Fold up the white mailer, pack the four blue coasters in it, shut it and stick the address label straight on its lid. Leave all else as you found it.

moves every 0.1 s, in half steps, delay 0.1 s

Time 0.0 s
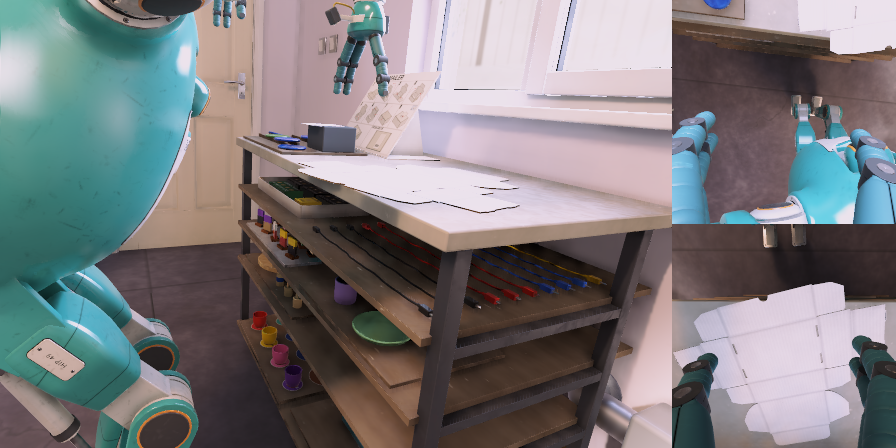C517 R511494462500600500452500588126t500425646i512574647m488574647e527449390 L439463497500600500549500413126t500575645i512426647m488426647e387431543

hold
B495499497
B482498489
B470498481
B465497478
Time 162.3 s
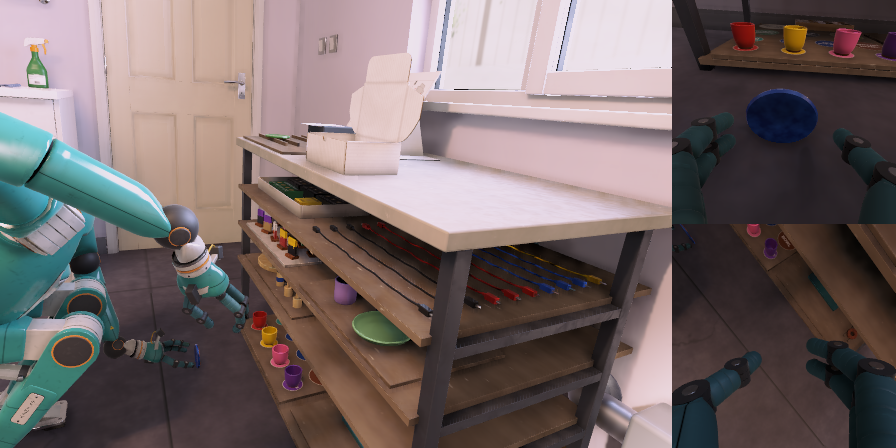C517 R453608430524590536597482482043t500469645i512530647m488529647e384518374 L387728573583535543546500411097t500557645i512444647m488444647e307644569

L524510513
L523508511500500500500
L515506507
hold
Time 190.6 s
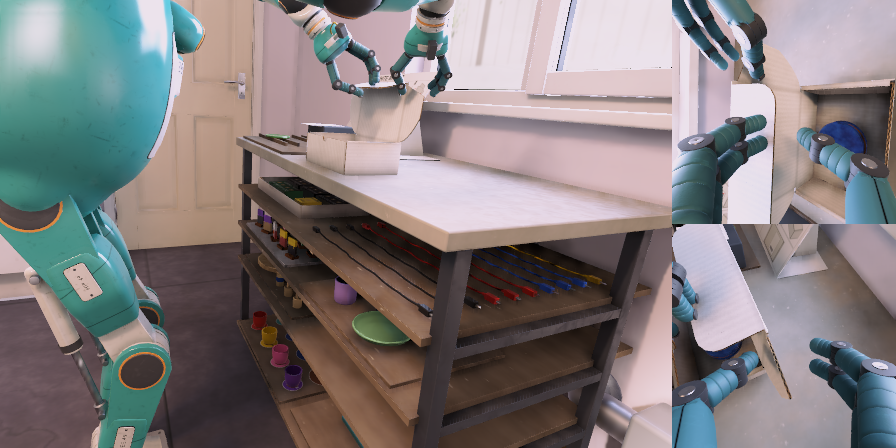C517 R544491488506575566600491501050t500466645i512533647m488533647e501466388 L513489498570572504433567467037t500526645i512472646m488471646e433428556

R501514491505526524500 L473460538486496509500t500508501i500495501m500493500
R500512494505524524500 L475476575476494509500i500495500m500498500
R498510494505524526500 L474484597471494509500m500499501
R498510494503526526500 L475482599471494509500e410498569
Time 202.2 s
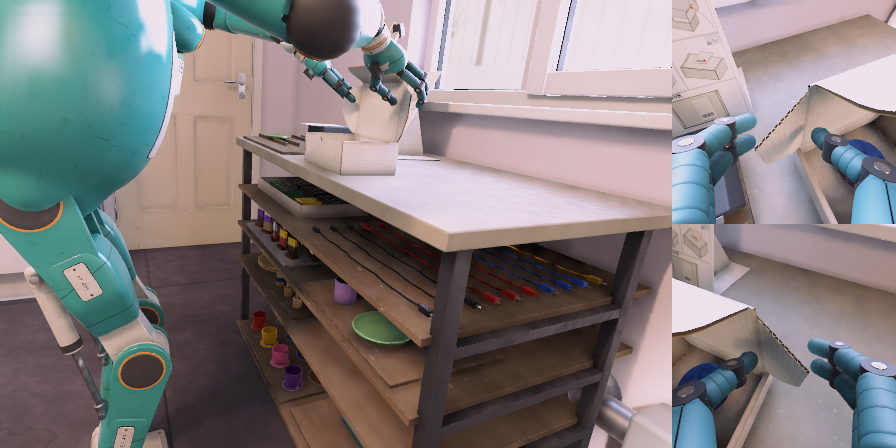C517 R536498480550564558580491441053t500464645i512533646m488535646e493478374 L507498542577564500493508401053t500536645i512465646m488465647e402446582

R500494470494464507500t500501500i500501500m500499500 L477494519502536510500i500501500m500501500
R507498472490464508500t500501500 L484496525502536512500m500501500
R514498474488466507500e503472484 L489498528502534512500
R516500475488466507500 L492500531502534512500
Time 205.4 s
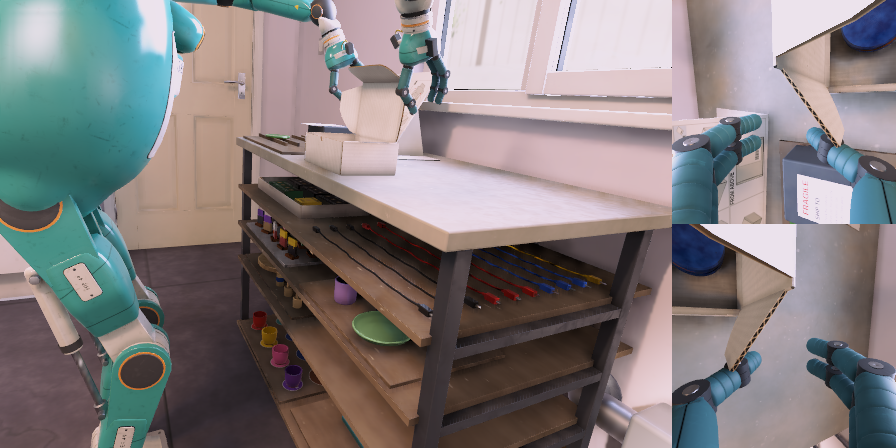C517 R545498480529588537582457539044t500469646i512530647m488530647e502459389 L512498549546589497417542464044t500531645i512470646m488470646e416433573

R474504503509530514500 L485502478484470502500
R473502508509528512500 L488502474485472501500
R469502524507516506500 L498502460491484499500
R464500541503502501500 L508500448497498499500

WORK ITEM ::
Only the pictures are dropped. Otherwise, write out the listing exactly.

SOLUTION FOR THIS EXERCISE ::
Fold up the white mailer, pack the four blue coasters in it, shut it and stick the address label straight on its lid. Leave all else as you found it.

moves every 0.1 s, in half steps, delay 0.1 s

Time 0.0 s
C517 R511494462500600500452500588126t500425646i512574647m488574647e527449390 L439463497500600500549500413126t500575645i512426647m488426647e387431543

hold
B495499497
B482498489
B470498481
B465497478
Time 162.3 s
C517 R453608430524590536597482482043t500469645i512530647m488529647e384518374 L387728573583535543546500411097t500557645i512444647m488444647e307644569

L524510513
L523508511500500500500
L515506507
hold
Time 190.6 s
C517 R544491488506575566600491501050t500466645i512533647m488533647e501466388 L513489498570572504433567467037t500526645i512472646m488471646e433428556

R501514491505526524500 L473460538486496509500t500508501i500495501m500493500
R500512494505524524500 L475476575476494509500i500495500m500498500
R498510494505524526500 L474484597471494509500m500499501
R498510494503526526500 L475482599471494509500e410498569
Time 202.2 s
C517 R536498480550564558580491441053t500464645i512533646m488535646e493478374 L507498542577564500493508401053t500536645i512465646m488465647e402446582

R500494470494464507500t500501500i500501500m500499500 L477494519502536510500i500501500m500501500
R507498472490464508500t500501500 L484496525502536512500m500501500
R514498474488466507500e503472484 L489498528502534512500
R516500475488466507500 L492500531502534512500
Time 205.4 s
C517 R545498480529588537582457539044t500469646i512530647m488530647e502459389 L512498549546589497417542464044t500531645i512470646m488470646e416433573

R474504503509530514500 L485502478484470502500
R473502508509528512500 L488502474485472501500
R469502524507516506500 L498502460491484499500
R464500541503502501500 L508500448497498499500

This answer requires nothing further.